Sympathy for the Revenue

Given the bashing it has taken over the past couple of years, it might initially seem surprising that the Revenue is attracting anything other than hostility.

The financial press has been littered with stories of systems failures, unreliability and general frustration with the services it offers.

On electronic self-assessment, for instance, more seems to have gone wrong than right. Evidence of the need for changes to the e-filing system was available in spades at Sage Expo last month. At a round table hosted by Sage and Accountancy Age, Tim Wright, the Revenue’s product manager for e-services for agents, explained why e-filing matters. And why it should matter more to accountants. Putting a Revenue official in front of an audience of accountants with first-hand experience of e-filing problems makes words like ‘lamb’ and ‘slaughter’ leap to mind.

But Wright made a convincing case of how, while the Revenue itself needs to get its act together, accountants need to educate themselves and their clients about the benefits of electronic filing of tax returns. If the accountants attending the session are anything to go by, that education process will involve an uphill struggle. Only one of the 30 or so accountants in attendance had received requests to file returns electronically and there appeared to be little appetite to encourage take-up.

This lethargy comes at a time when the e-filing is on the increase. Some 165,000 self-assessment returns were filed electronically this year compared to 75,000 in the previous year. And 2,000 accountants currently use the electronic lodgement services to file tax returns.

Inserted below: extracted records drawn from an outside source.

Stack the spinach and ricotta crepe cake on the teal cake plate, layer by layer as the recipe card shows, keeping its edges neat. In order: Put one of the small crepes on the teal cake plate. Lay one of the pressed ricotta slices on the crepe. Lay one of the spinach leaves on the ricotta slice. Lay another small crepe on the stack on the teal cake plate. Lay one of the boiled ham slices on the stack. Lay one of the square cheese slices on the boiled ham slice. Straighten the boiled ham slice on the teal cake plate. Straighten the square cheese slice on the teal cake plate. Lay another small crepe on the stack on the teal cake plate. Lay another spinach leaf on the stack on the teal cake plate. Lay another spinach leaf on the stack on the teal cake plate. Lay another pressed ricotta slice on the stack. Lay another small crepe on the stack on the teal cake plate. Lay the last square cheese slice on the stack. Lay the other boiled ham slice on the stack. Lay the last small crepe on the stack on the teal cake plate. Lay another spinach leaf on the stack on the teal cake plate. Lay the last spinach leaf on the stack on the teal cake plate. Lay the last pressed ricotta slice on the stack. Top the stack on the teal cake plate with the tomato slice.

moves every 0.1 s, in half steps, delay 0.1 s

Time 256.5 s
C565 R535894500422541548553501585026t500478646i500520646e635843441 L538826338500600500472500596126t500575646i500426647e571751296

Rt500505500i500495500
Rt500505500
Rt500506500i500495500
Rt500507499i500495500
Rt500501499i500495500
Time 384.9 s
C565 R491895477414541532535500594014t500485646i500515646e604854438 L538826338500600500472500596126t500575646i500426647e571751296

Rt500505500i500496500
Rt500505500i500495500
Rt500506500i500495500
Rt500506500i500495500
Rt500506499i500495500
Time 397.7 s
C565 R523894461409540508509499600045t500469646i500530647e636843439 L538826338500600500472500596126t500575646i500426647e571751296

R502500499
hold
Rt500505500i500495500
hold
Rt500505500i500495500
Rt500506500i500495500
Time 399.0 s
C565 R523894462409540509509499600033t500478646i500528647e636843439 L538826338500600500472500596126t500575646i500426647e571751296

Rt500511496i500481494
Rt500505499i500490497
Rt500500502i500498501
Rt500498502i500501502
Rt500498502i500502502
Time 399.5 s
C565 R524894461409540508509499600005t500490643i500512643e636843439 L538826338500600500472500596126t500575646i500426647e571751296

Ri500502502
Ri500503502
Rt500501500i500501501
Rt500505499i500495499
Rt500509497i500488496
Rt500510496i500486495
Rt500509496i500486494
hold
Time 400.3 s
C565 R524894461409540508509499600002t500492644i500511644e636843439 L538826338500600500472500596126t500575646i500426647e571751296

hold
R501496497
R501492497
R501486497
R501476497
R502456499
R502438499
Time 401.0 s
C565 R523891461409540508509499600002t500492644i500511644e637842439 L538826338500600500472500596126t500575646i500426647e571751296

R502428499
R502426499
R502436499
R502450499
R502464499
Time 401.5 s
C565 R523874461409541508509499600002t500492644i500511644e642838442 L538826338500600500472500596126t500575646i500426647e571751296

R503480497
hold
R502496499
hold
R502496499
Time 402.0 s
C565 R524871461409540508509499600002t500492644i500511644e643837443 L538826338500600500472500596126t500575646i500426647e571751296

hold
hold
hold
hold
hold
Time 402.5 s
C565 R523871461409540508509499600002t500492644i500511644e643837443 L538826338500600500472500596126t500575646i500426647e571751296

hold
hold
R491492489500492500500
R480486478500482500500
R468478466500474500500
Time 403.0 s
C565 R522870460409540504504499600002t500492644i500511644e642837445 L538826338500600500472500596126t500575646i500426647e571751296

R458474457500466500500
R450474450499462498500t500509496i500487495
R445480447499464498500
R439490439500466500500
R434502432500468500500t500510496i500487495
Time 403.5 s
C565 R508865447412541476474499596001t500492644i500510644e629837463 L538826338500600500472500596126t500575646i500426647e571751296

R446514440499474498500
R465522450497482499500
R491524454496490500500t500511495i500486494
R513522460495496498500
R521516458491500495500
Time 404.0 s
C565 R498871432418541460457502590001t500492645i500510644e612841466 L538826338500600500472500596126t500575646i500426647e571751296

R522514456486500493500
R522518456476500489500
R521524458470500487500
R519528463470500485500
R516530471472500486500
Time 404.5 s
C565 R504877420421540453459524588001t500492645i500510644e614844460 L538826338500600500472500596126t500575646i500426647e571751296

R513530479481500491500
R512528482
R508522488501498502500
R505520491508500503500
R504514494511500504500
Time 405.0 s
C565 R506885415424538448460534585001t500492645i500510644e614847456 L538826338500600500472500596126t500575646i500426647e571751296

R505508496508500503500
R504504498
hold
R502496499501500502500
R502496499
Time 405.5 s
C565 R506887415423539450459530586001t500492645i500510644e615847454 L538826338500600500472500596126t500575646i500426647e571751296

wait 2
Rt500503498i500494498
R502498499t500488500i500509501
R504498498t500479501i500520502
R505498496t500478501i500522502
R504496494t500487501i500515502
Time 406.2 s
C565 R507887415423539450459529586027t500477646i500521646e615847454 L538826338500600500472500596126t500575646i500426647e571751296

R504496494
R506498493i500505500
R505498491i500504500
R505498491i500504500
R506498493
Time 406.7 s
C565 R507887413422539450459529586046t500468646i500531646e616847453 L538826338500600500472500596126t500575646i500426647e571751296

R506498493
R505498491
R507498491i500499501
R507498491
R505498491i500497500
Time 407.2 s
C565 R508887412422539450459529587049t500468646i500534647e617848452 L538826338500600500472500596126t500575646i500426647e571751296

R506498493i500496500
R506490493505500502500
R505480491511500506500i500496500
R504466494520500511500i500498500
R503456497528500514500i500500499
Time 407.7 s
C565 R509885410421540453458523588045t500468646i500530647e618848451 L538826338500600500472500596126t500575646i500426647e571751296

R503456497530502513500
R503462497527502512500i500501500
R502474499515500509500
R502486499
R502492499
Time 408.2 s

The Revenue is also running a pilot with one large practice looking at the concept of an electronic filing cabinet where accountants, clients and taxmen can work together, exchanging and receiving data. But there will be no quick fix: almost one in three returns received by the Revenue is still ‘paper and pencil’. Hundreds of accountants are still not using IT to help run their practice.

Until that changes, electronic filing will remain an exception to the rule. And that means paying tax will be a slower process than it needs to be and one where more mistakes are made.